Mais la dernière surprise reste le Frick — c’est chic. Le grand manoir, aussi sur la 5ème avenue, toujours du côté Sud-Est de Central Park, porte le nom de l’hôte collectionneur très riche — il y en a une certaine quantité, là-bas, qui ont souvent eu leurs salles aux MET suite à des donations massives, rompant avec le rangement thématique (les Balthus, dont la songeuse Thérèse, se retrouvent ainsi tout en bas). Le mercredi après-midi permet de ne pas se faire dépouiller d’une vingtaine de dollars, moyennant une queue moins impressionnante qu’au Guggenhein, mais qui disparaît tout aussi rapidement (moralité : inutile d’arriver à l’heure, c’est perdre son temps). Les oeuvres méritent le détour, mais leur nombre restreint permettant de faire le tour de la somptueuse boutique en une heure si l’on ne s’attarde pas trop, en ferait là encore une opportunité culturelle ruineuse. On y retrouve comme d’habitude à l’intérieur un public essentiellement français. Il y a un peu de tout, mais surtout du grand nom. Du Renoir, du Lorrain, du Van Eyck, j’en passe. Encore du Vermeer, comme au MET — rattrapage de la catastrophique expo du Louvre facilement effectué. Pas vraiment la période à la Souris, mais même elle a pu y trouver un peu son bonheur. Cela a permis en tout cas de confirmer notre intuition du Cloisters (outre que les musées américains sont décidément toujours bien fichus) : le patio intérieur, dans une maison, il n’y a que ça de vrai. Les Romains avaient donc raison — il aura fallu là aussi 2000 ans pour le redécouvrir…

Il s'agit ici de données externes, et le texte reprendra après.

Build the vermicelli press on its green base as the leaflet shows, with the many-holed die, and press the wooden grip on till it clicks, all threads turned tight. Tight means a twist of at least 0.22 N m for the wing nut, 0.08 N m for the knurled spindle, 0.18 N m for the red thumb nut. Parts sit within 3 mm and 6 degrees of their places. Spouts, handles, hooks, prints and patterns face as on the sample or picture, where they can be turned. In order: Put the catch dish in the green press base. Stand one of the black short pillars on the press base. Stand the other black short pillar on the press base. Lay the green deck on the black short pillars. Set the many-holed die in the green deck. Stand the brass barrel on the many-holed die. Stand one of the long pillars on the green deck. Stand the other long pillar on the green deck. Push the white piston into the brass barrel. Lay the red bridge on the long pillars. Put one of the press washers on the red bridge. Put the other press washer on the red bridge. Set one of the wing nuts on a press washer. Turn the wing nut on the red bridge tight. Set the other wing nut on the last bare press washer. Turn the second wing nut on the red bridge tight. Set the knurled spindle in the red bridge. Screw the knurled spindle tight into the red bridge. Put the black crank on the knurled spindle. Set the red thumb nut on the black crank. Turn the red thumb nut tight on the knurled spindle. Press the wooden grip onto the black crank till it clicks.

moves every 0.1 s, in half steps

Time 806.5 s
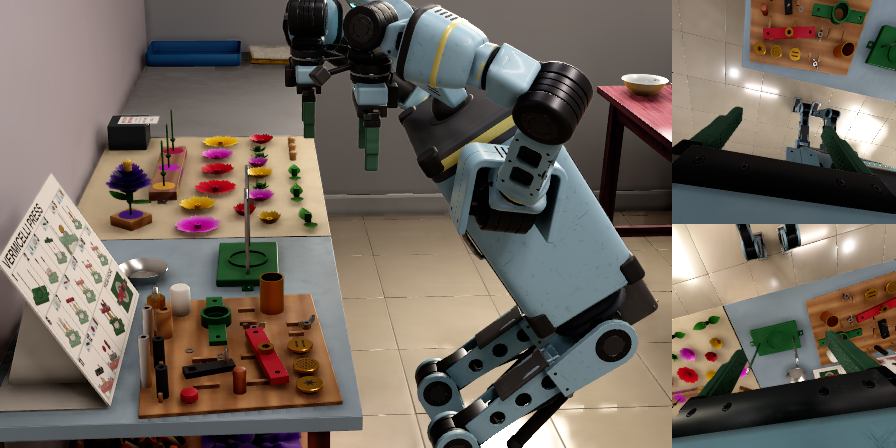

J’allais oublier de compter Ellis Island ! Après un ferry (passage à la fouille toujours aussi inefficace, bateau avec des fréquences de RER ou de métro express newyorkais, ie 15 minutes en heures de pointe) et un passage par la statue de la liberté, on arrive enfin au bout d’une grosse demi-heure sur l’île de l’immigration. L’endroit était en ruine après son abandon en 1954 et l’instauration des visas — de toute façon, ça commençait à ne plus servir à grand chose dès les années 1930. Transformé en multi-musées, l’endroit propose à la fois un fort intéressant et très bien fichu parcours historique du bâtiment principal, reprenant celui des immigrants de 3e classe des bateaux, avec audio-guide et/ou ranger de visite, mais aussi des expositions sur l’immigration en général et le lieu en particulier. Il y même un « hard hat tour », avec casque sur la tête, pour aller explorer les nombreux bâtiments encore en ruine ! Il faut clairement compter toute la journée pour en faire exhaustivement le tour : avec un dernier ferry à 17h, nous aurions dû profiter de la cantine sur place pour ne pas terminer au pas de course. Ceci étant, toute une journée sur la même thématique très particulière est aussi assez lourde. Il n’empêche que c’est extrêmement bien fait, comme toujours — de manière assez similaire à Alcatraz, d’ailleurs.